Postby barnlover » September 1st, 2011, 2:00 am

@Chemical
I really like the non-toxic soybean or citrus paint removers but so far I have only found them in gel form so they work best on flat surfaces or removing the window part like a sash to a surface to work on. After much experimenting with various different types of paint removers, I finally settled on a non-toxic paste type stripper that can be used on both vertical or horizontal surfaces. Care has to be taken as one paint stripper I tried, let off an ammonia smell that was irritating and made working in the same room a problem. The best way to apply either of these paint removers is with an appropriate size disposable chip brush.
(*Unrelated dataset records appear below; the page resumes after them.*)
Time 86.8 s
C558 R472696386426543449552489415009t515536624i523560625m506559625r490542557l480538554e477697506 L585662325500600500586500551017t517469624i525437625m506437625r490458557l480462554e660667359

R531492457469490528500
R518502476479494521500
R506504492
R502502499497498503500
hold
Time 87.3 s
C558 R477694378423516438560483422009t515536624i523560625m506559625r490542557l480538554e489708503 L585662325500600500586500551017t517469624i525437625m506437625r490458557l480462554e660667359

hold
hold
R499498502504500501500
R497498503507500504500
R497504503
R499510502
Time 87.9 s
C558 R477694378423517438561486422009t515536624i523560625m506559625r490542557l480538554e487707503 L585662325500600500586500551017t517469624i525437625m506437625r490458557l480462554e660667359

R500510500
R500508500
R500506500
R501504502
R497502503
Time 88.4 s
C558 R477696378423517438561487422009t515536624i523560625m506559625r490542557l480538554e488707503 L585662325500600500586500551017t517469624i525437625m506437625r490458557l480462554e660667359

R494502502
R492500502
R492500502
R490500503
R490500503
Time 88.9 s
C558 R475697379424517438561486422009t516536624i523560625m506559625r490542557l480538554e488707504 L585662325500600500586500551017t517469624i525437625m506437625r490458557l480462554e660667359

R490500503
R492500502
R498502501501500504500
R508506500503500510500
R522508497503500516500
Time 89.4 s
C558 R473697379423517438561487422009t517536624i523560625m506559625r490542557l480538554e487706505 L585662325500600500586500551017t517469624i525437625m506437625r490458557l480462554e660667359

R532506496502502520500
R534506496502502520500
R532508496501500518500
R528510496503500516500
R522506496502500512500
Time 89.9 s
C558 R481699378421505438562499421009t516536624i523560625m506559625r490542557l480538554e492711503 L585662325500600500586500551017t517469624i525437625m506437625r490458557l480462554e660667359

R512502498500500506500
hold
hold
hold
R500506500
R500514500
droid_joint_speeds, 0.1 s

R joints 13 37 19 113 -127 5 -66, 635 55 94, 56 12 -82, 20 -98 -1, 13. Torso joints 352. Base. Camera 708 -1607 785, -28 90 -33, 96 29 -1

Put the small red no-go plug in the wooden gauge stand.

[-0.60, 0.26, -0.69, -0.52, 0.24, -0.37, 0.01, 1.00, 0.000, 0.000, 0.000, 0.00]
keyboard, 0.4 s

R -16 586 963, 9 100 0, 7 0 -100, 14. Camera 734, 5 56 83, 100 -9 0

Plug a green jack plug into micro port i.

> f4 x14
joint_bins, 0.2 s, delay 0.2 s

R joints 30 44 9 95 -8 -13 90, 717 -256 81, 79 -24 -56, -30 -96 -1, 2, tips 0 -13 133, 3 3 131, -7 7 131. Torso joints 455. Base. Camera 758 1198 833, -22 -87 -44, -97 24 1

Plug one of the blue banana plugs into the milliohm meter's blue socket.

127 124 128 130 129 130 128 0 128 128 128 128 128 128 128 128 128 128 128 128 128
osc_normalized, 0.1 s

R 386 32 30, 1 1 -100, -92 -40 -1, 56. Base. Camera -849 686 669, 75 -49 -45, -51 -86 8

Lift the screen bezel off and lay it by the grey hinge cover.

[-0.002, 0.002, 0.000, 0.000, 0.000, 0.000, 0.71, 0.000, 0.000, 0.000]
Foam brushes can break down using some of the strippers. To help the paint remover work longer and not dry out, I apply plastic wrap or plastic sheeting. On the cheap you can use plastic shopping bags or garbage bags.

@Glass:Clean and Salvage
Clean glass with vinegar, hot water, automotive glass cleaner, commercial or household glass cleaner?
In museum or historic/unique houses, new glass should be etched with the date as to not confuse it as original or at least give an idea to future stewards of historic and old buildings.

@Heavy Paint
It really depends on how many layers of paint and how well they are adhered to the surface. At some point, you at least have to take down a few layers to in some manner to get a smooth or smoother finished surface.
How effective is dipping? One of the problems with non-heat removal methods is that all the loose paint can make a sticky mess and water tends to be the best way to clean up the item but it can raise the grain to a degree. Dipping can cause raised grain or frayed wood that calls for more sanding which may remove some of the definition of detail.

@Accuracy
The repairer must take into account how visible the detail will be; if very visible, match is vital to the character usually but if the detail is not highly visible the repair can be off to a degree.
Close to exact is defined on who you ask. I tend to favor using the term replicate or match instead.